We then make usage of another built-in repice: docker/login-action@v3. This takes parameters such as the artifact registry (that’s the root, e.g: your-region-docker.pkg-dev), a username that if hard-set at _json_key it will expect to have the whole json string fed to it in the following filed under password.
We leverage another built-in recipe: docker/build-push-action@v4. This in essence builds a Dockerfile and it then pushes that to a configured registry.
- The context is given through a parameter, since we have to be at the solution folder level we adjust it to ./Kakeibro.API
- The action can be configured to not do a push by the end, but we want to so we set it to true.
- A good practice is to always push two tags, one referring to the new latest and then another under the specific commit_id. But there’s something to take into consideration here. We are not pushing two images. We are pushing one image, but that can be accessed by two different tags, a latest one and a commit-id one. In subsequent runs the latest tag will point to the newer image that should also have its new commit-id tag. Hence we are always pushing the latest tag to the latest and just using references to make integration seamless. But this, overtime, can generate junk for stale images we won’t use at all, for more info on this you can check out the Cleaning Image Registries section.
- Under cache-from and cache-to we can configure the action to try to restore a previous cache (and notice how it’s pointing to /tmp/.buildx-cache), and also save all layers and artifacts to the same location (so that our caching action can then save it for subsequent runs), and lastly with the mode parameter it will always try to store the maximum number of layers. This way Docker will only rebuild the layers that have changed, using the cached layers for everything else.
- Lastly, since our project is not compliance sensitive, provenance is not something we care about, and to avoid generating more artifacts that we have no use for (and that generate noise), we are turning it off

Deploy image to Cloud Run

Steps:

Checkout code with built-in script
We use another built-in action google-github-actions/auth@v2, that automatically receives a credentials_json and will authenticate with GCloud.
We make sure we have the GCloud SDK setup so that we can start consuming the respective APIs to spin up an image from the Registry that has the latest pushed image from the Build and push docker image job. Luckily google-github-actions/setup-gcloud@v2 takes care of abstracting all of that.
We run a deploy to our configured kakeibro-api service with the same recommendations under Google Cloud Run, but now in a CLI command version.
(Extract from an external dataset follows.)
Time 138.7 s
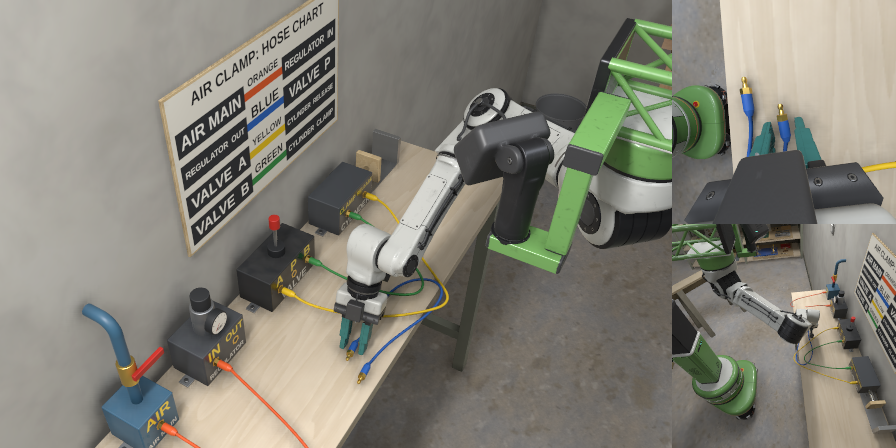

We will be always pushing the latest tag, and on an already existing instance it will simply replace the image that its hosting with the newly built one. Every detail counts, the replacement will only take place if we are pointing to the same name and same configurations, if something like the region is different, it will create two services with the same name, but on different regions.
- This deploy also takes into account environment variables, we build at runtime an .env file, and we then add different environment variables to swap out behavior accordingly (this follows gcloud’s specific syntax that’s akin to KEY_1: "VALUE_1" KEY_2: "VALUE_2"), this then is fed to the cloud run deploy command so that it parses them into its runtime configuration. We also delete this temporary .env file once the deploy is done.

Cache Cleanup Pipeline

Following the same principle as in the frontend cache cleanup pipeline, we will apply a clean up on the backend, with its specific conditions taken into account.

NOTE: The explanation of the code in here is less verbose as in the aforementioned frontend cache cleanup link, for further breakdown of what each command does please refer to said page, this is advisable as the knowledge is built on top of said pipeline.

Meaning, that we have two types of cache, one for the docker builds (with a buildx tag. E.g., Linux-buildx-v…), and another for the NuGet packages. E.g., (Linux-nuget-v…). And so our script will have to discriminate between these two types and keep the latest caches for each respectively.

name: Cleanup Action Caches

on:
  schedule:
    - cron: "0 0 * * *"
  workflow_dispatch:

permissions:
  actions: write

jobs:
  clean-cache:
    runs-on: ubuntu-latest
    steps:
      - name: Get caches list
        id: list-caches
        run: |
          response=$(curl -s -H "Authorization: Bearer ${{ secrets.GITHUB_TOKEN }}" \
            -H "Accept: application/vnd.github+json" \
            "https://api.github.com/repos/${{ github.repository }}/actions/caches")
          echo "$response" | jq -r '.actions_caches | sort_by(.created_at) | reverse' > caches.json

      - name: Filter and delete old caches
        run: |
          jq -c '[.[] | select(.key | startswith("Linux-buildx"))]' caches.json > buildx_caches.json (1)
          jq -c '[.[] | select(.key | startswith("Linux-nuget"))]' caches.json > nuget_caches.json (2)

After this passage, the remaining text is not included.